Stéphane Gatignon : Il y a encore dix ans les bandes pouvaient être résumées à un quartier, des jeunes et  une histoire commune. Les plus jeunes respectaient les anciens, les grands frères... Aujourd’hui, la situation est différente. A Sevran, la ville dont je suis maire, le trafic a bouleversé la donne. On a des jeunes qui veulent prendre le terrain des plus grands. On se dirige vers des petits clans qui demain pourraient se transformer en nouvelles bandes.

Dans les années 1960-70, il y avait certes de la violence - les loubards ne rigolaient pas - mais désormais cette violence est exacerbée. A Sevran (NDLR : une ville de 50 000 habitants), on compte 100 à 150 individus armés en ville. Beaucoup ont des armes à poing. Je ne parle pas de couteaux là, mais de flingues ! On a tout de même retrouvé des grenades à Sevran, un bazooka à Grenoble…

S’agit-il d’exemples disparates ou d’un phénomène de fond ?

Je pense qu'il s'agit d'un phénomène de fond dont il faut s’inquiéter. Aujourd’hui, le problème c’est que la réussite pour les jeunes ne passe plus par l’école mais plutôt par l’argent.

Le trafic devient une mafia. Et il faut arrêter de penser qu’on y trouve uniquement des gens qui sortent de la classe de cinquième. Il y a des avocats, des experts comptables,... La mafia se structure. Elle a investi dans les commerces, l’immobilier, les boites de strip-tease... et maintenant elle investit dans le nettoyage, les entreprises de sécurité, demain dans l’électricité. Plus tard, ils risquent d’acheter des hommes politiques pour obtenir des marchés publics. A ce rythme, on risque de se retrouver dans une situation semblable à celle que connaît l’Italie…

Comment peut-on faire pour lutter contre ces bandes ?

Il faut réussir à faire évoluer les mentalités à propos de la réussite. Il faut en finir avec le culte de l’argent roi. Surtout, il faut voir la France telle qu’elle est : aujourd’hui la société est cosmopolite, la « France blanche », c’est finie ! La culture française se construit désormais à partir d’une multitude de cultures, chacun apporte sa pierre a l’édifice.  

Par ailleurs, 50% de la population mondiale vit dans des zones urbaines, dans 20-25 ans ce sera 80 %. Il faut en finir avec les ghettos et lutter contre le crime organisé.

Enfin, sortons de la prohibition : il faut libéraliser la vente du cannabis. C’est fondamental pour essayer de briser les trafics, on ne peut plus continuer à vivre avec cette angoisse. Des gens sont morts à cause de ces trafics : il existe en effet une porosité entre narcotrafic et vente d’armes. Il y a quinze jours, à Sevran, la police a joué le rôle de force d’interposition entre deux bandes, comme une force de l’ONU.

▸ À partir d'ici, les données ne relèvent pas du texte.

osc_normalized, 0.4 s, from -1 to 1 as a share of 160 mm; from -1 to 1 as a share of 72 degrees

Soit on prend conscience de ces évolutions, soit on finit comme dans le film Banlieue 13 produit par Luc Besson, avec des mafias ethnicisées.

Et aujourd'hui, les bandes sont-elles « ethnicisées » ?

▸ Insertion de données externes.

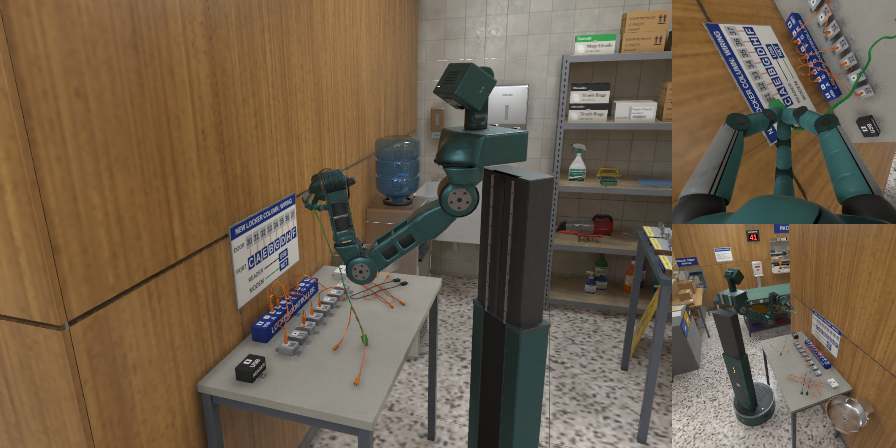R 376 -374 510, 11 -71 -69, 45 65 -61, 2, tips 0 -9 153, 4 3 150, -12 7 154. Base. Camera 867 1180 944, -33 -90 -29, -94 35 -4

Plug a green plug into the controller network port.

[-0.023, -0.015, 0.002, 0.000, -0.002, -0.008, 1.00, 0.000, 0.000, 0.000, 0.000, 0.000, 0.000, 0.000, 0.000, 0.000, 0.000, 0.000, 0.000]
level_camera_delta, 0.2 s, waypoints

Il existe des formes d’ethnicisation. On se regroupe entre gens qu’on connait le mieux. Mais c'est de de territorialisation dont il convient de parler plutôt que d’ethnicisation.

Vous avez été membre du Parti communiste, vous êtes désormais à Europe Écologie. Comment jugez-vous l’action de la Gauche sur ces questions ?

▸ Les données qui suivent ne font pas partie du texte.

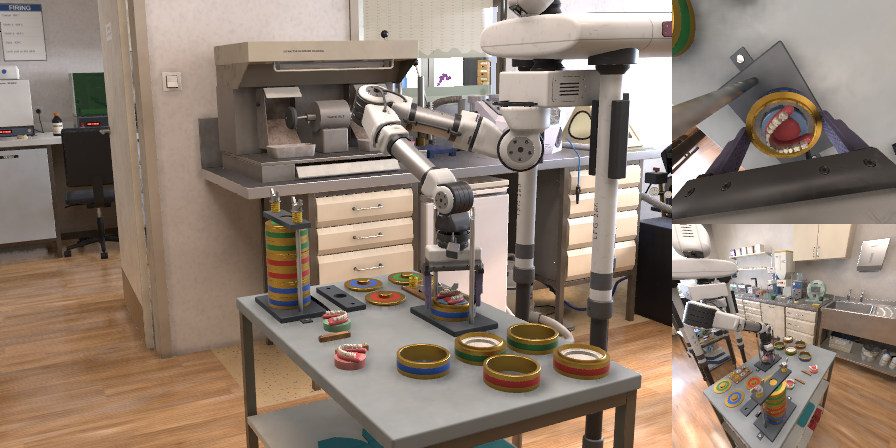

Je pense que depuis 25-30 ans, la gauche a loupé les évolutions de la société. Dans les années 1980, de nombreux maires de gauche ont empêché l’installation de mosquées dans leur ville, les musulmans ne pouvaient pas prier normalement, et par conséquent ils ne se sont pas sentis reconnus. Finalement, il a fallu attendre que Jean-Louis Borloo arrive au Ministère de la ville pour réellement essayer de faire avancer les choses dans les banlieues.

Quand je lis le programme du parti socialiste, je vois qu’il est question de fiscalité, mais il n’y a pas une ligne sur la question de l’impôt local et c’est cet impôt là qui pèse souvent le plus sur les classes populaires.

Vous êtes né à Argenteuil. Comment, à titre personnel, percevez-vous l’évolution de la vie en banlieue depuis votre jeunesse ?

Jusqu’à 25 ans, j’ai vécu dans la ZUP Argenteuil, puis en HLM toujours à Argenteuil, et aujourd’hui à Sevran. Moi, j’aime la banlieue. Quoi qu’on en dise, le département d’avenir pour la France c’est la Seine Saint-Denis et toute sa jeunesse. Mais cette ghettoïsation, c’est désespérant…

De droite comme de gauche, quasiment tous les hommes politiques ne comprennent rien à la banlieue. C’est ça qui est terrible. Par exemple, mes collègues me disent qu’il ne faut pas parler de dépénalisation du cannabis. D’une part, parce qu’ils ne savent pas de quoi il s’agit. D’autre part, car la majorité de la population y est opposée et qu'ils ont donc peur de ne pas être réélus. Je considère qu'il faut avoir ce débat là.